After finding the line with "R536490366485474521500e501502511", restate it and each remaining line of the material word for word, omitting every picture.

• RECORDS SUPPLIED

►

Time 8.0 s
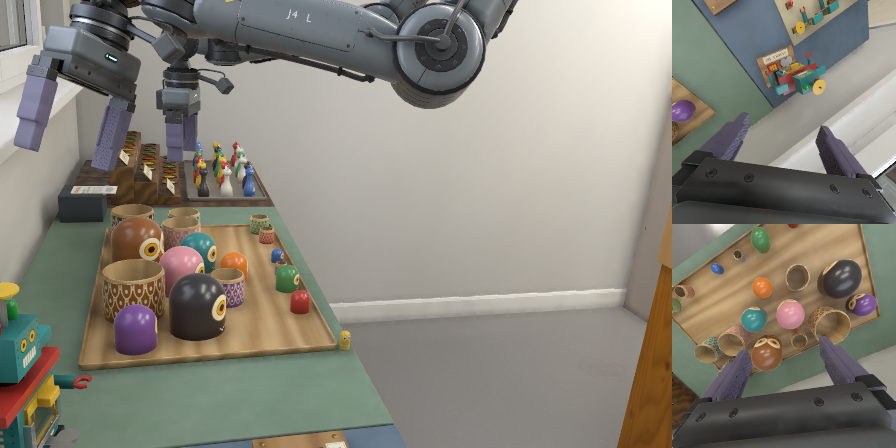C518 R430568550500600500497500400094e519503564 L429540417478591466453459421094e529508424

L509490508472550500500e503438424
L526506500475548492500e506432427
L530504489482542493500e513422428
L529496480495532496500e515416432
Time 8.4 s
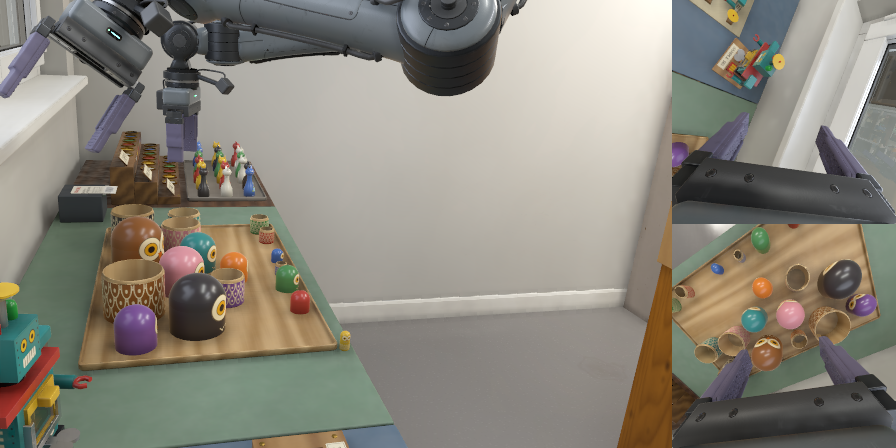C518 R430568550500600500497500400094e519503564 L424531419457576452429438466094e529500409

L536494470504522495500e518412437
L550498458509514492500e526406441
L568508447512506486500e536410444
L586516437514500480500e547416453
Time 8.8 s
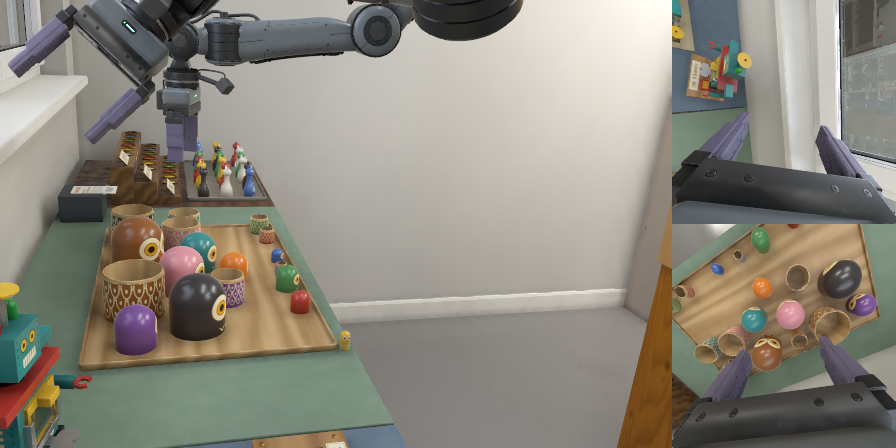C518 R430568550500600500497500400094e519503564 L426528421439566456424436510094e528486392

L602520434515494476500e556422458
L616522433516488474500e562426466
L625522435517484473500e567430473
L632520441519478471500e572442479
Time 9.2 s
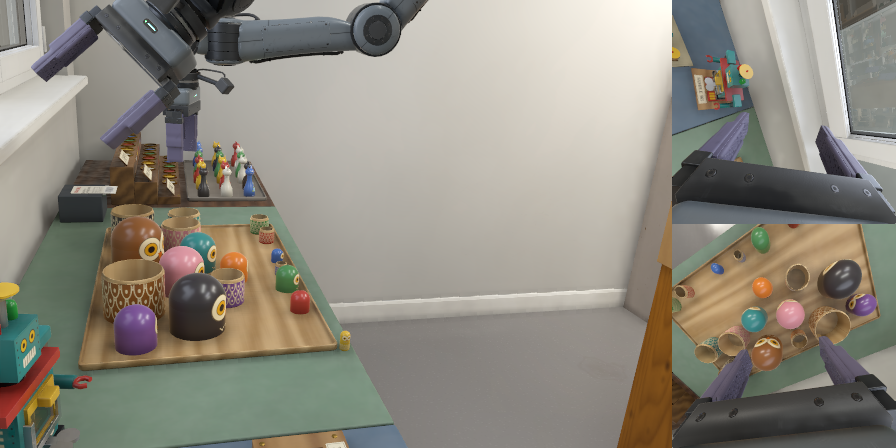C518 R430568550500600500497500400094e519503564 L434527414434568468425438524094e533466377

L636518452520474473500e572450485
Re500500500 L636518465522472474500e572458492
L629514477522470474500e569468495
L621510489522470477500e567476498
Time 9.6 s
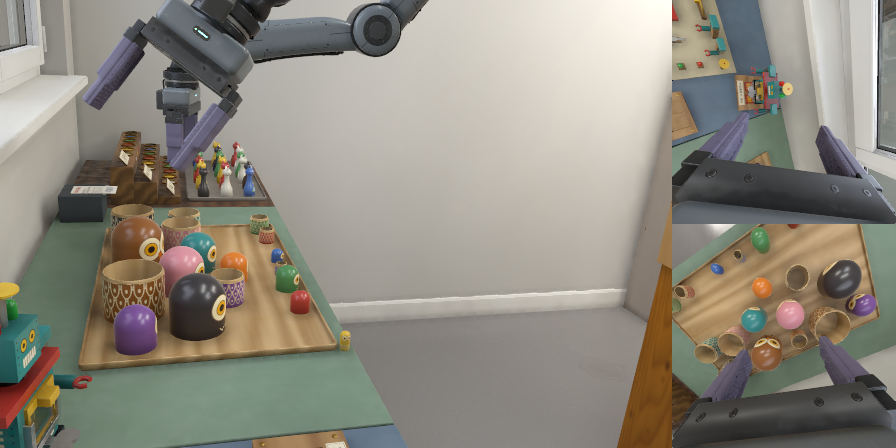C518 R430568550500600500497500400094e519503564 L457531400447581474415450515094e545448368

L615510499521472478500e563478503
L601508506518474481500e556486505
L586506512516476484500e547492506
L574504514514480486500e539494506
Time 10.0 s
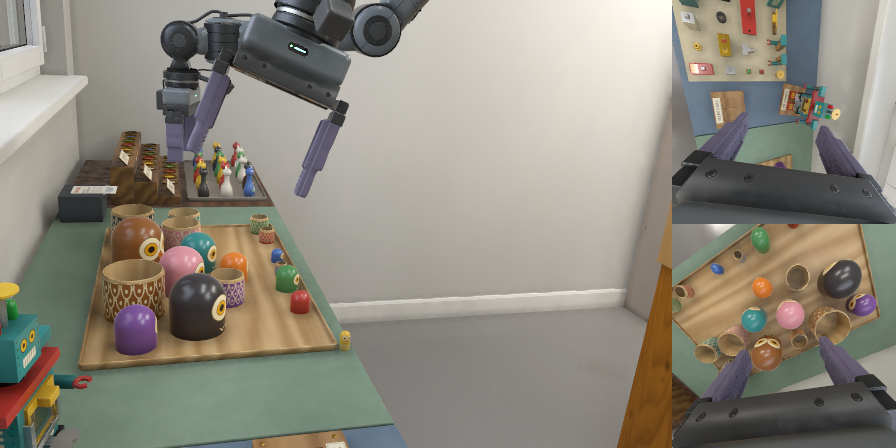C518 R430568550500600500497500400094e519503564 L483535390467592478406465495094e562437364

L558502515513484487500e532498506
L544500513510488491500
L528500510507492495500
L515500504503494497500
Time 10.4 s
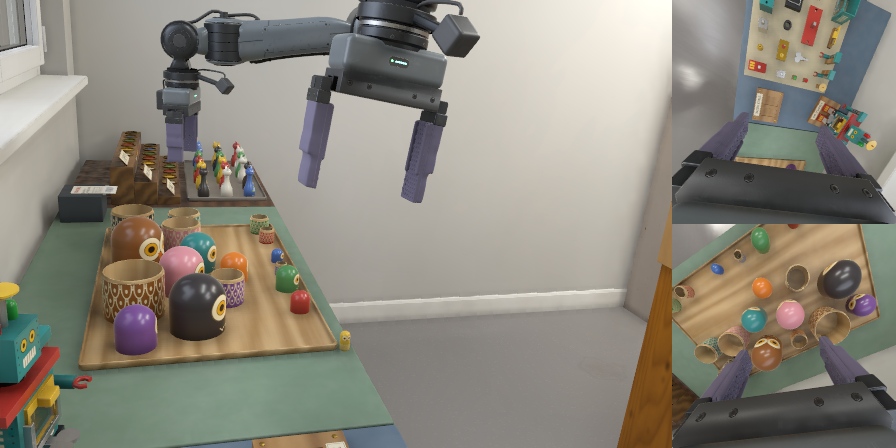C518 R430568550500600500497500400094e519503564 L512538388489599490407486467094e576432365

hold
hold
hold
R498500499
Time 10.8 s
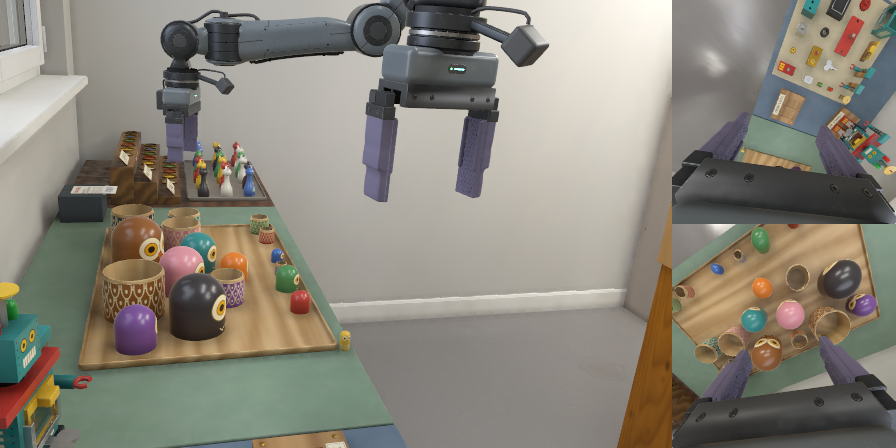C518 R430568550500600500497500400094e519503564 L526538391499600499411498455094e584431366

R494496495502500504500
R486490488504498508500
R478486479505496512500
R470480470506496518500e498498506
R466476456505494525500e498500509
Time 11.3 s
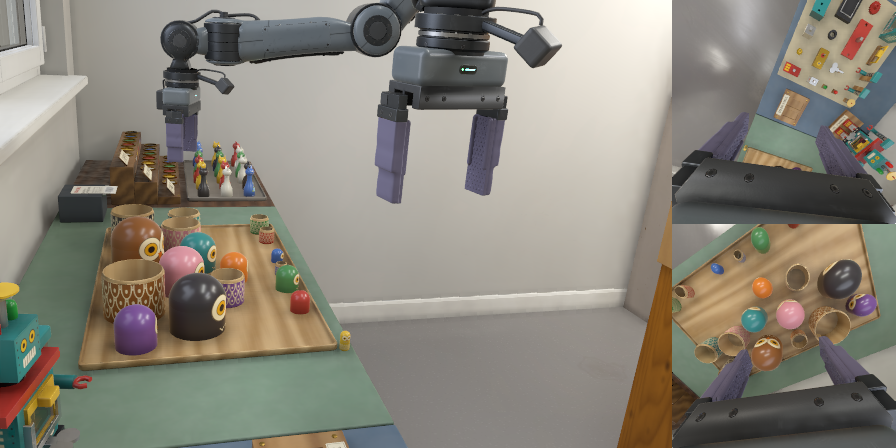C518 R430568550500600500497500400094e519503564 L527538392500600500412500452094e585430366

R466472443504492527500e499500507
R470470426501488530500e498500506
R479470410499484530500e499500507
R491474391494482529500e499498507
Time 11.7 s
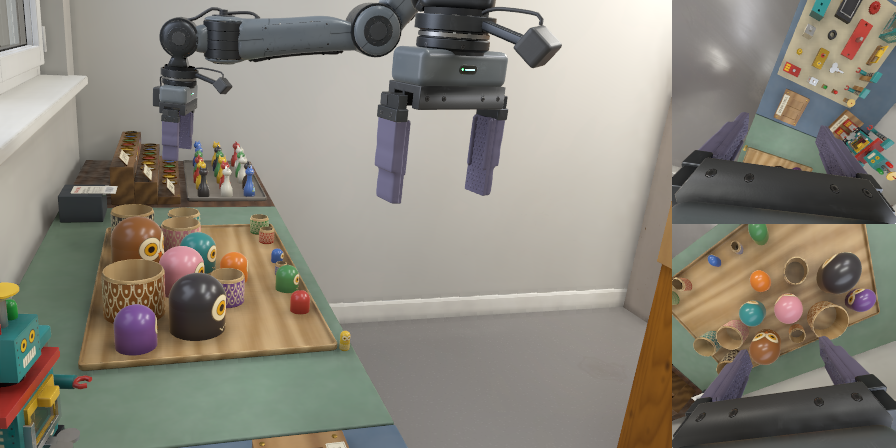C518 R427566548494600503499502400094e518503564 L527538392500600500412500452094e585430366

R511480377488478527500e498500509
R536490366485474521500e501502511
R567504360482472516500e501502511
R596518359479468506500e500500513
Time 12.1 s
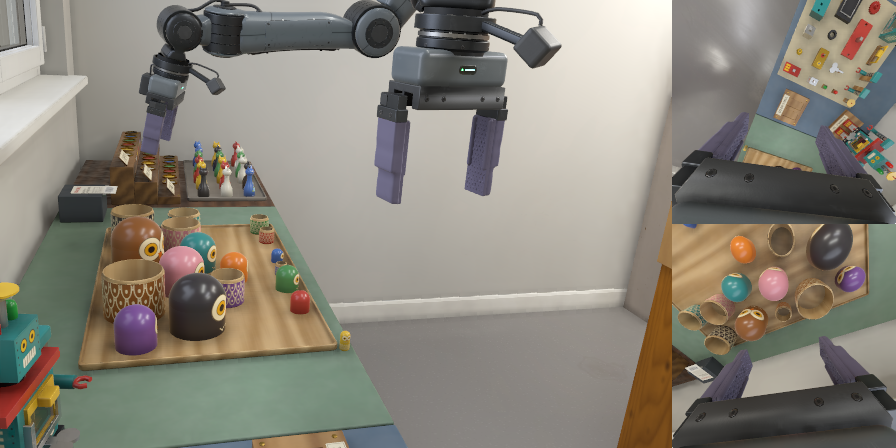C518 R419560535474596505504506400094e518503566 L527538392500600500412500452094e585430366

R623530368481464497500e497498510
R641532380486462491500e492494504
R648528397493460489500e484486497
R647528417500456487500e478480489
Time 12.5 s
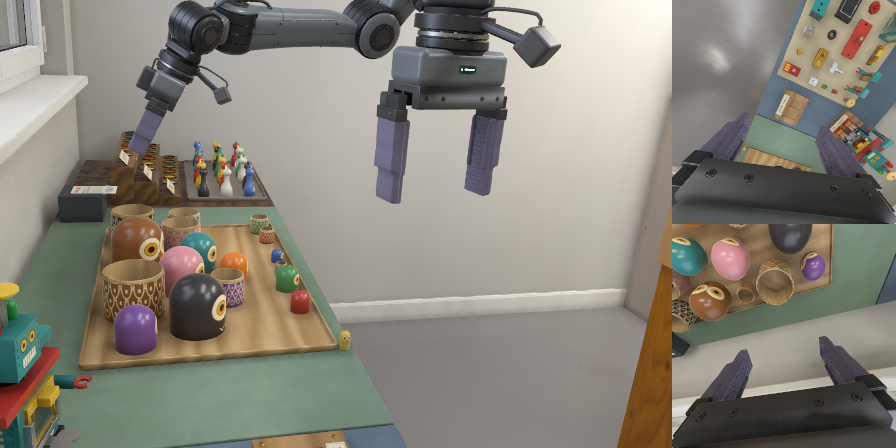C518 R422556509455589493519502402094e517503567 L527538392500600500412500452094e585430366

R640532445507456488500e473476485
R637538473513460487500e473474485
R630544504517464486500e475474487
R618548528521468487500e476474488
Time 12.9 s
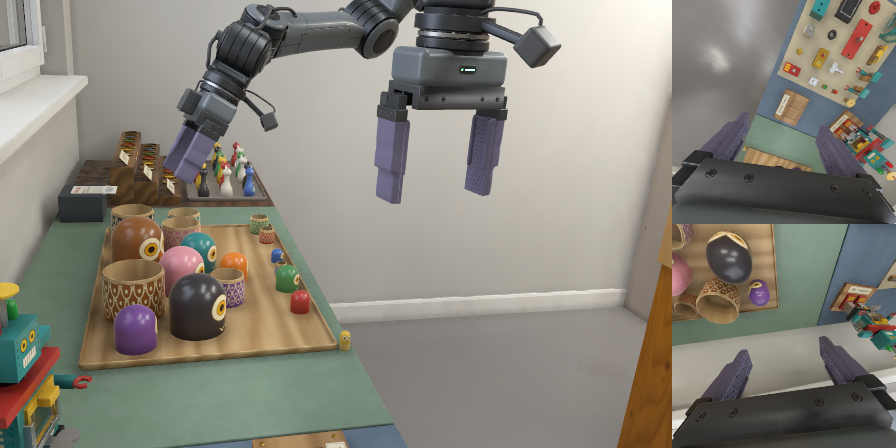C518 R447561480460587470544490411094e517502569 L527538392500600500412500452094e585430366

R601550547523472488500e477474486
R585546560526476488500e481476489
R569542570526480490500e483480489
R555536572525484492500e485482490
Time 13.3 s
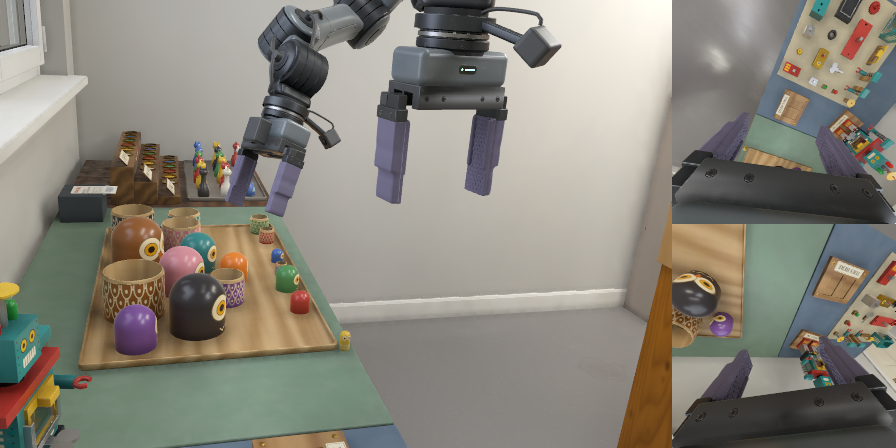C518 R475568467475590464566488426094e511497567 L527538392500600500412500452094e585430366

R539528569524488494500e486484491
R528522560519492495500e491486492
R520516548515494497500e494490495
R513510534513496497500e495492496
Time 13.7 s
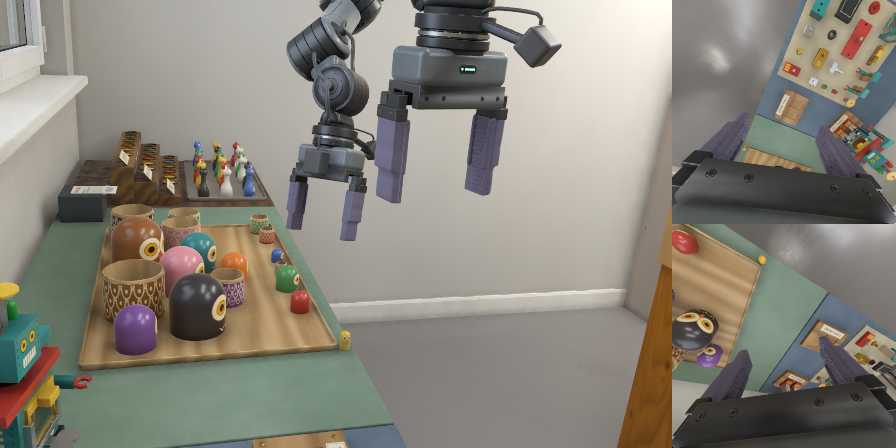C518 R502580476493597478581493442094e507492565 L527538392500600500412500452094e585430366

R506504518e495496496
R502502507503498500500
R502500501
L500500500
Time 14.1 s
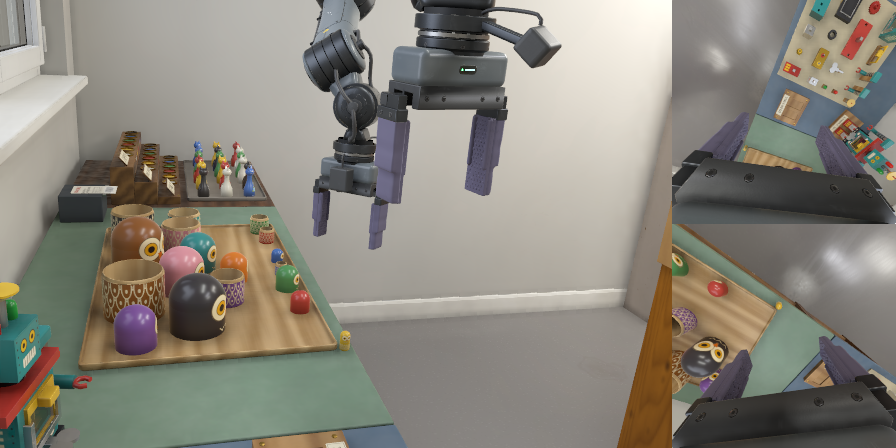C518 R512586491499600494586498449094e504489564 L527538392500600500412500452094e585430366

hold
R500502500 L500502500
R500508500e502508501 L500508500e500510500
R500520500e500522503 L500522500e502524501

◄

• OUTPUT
R536490366485474521500e501502511
R567504360482472516500e501502511
R596518359479468506500e500500513
Time 12.1 s
C518 R419560535474596505504506400094e518503566 L527538392500600500412500452094e585430366

R623530368481464497500e497498510
R641532380486462491500e492494504
R648528397493460489500e484486497
R647528417500456487500e478480489
Time 12.5 s
C518 R422556509455589493519502402094e517503567 L527538392500600500412500452094e585430366

R640532445507456488500e473476485
R637538473513460487500e473474485
R630544504517464486500e475474487
R618548528521468487500e476474488
Time 12.9 s
C518 R447561480460587470544490411094e517502569 L527538392500600500412500452094e585430366

R601550547523472488500e477474486
R585546560526476488500e481476489
R569542570526480490500e483480489
R555536572525484492500e485482490
Time 13.3 s
C518 R475568467475590464566488426094e511497567 L527538392500600500412500452094e585430366

R539528569524488494500e486484491
R528522560519492495500e491486492
R520516548515494497500e494490495
R513510534513496497500e495492496
Time 13.7 s
C518 R502580476493597478581493442094e507492565 L527538392500600500412500452094e585430366

R506504518e495496496
R502502507503498500500
R502500501
L500500500
Time 14.1 s
C518 R512586491499600494586498449094e504489564 L527538392500600500412500452094e585430366

hold
R500502500 L500502500
R500508500e502508501 L500508500e500510500
R500520500e500522503 L500522500e502524501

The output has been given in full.